The EU and the US account for 11 times the share of China in foreign trade with Russia and 30 times that of Iran, including the oil that China imports from Iranian oil brokers, and China is not expected to fall victim to Western sanctions against Russia and Iran. On the other hand, China’s most important partners in the Middle East are the Arab countries in the region, and China is not expected to reduce oil imports from these countries and replace them with Russian and Iranian oil. Russia and Iran themselves are likely to compete in a fierce battle over oil supplies to China, and it will be much harder to revive Iran’s oil markets in India and other Asian countries.
The nuclear talks that were to take place in Vienna with the purpose of reviving the Iran nuclear agreement were canceled upon Russia’s last-minute demand, which was referred to as “external factors” in a tweet by Joseph Borrell, the European Union’s foreign affairs chief. After the US withdrew from the 2015 nuclear agreement in the year 2018, representatives of the seven countries spent much time last year negotiating over ways to revive this agreement.
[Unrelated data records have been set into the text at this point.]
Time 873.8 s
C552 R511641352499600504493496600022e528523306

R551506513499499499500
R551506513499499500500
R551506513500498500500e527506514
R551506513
It was stated by diplomats that Borrell, in his tweet, was referring to Russia’s demand for the US sanctions to be eased on its commercial agreements with Iran in the future as a condition for making the revival of the nuclear agreement happen.
If Russia’s invasion of Ukraine continues and sanctions against Russia’s energy industry continue and even intensify, Russia will have no choice but to sell low-priced oil. Nuclear talks have been halted for the time being, and the government insists that the Foreign Terrorist Organizations list include Iran’s Revolutionary Guards, which Biden’s government is currently reluctant to do. Iran’s oil sales have risen under the Biden administration’s green light, but if the Ukraine crisis continues and Iran continues its current policy in the nuclear talks, the United States could tighten conditions for selling Iranian oil.
China is reluctant to sacrifice its economic ties with the United States for cheap oil imports from Iran. Tehran does not have much time to reach a new agreement. Sanctions are increasingly affecting Iran’s economy every day, and Tehran’s insistence on current positions is not in the country’s national interest. The limited agreement will also provide the conditions for a gradual improvement of Iran’s economy.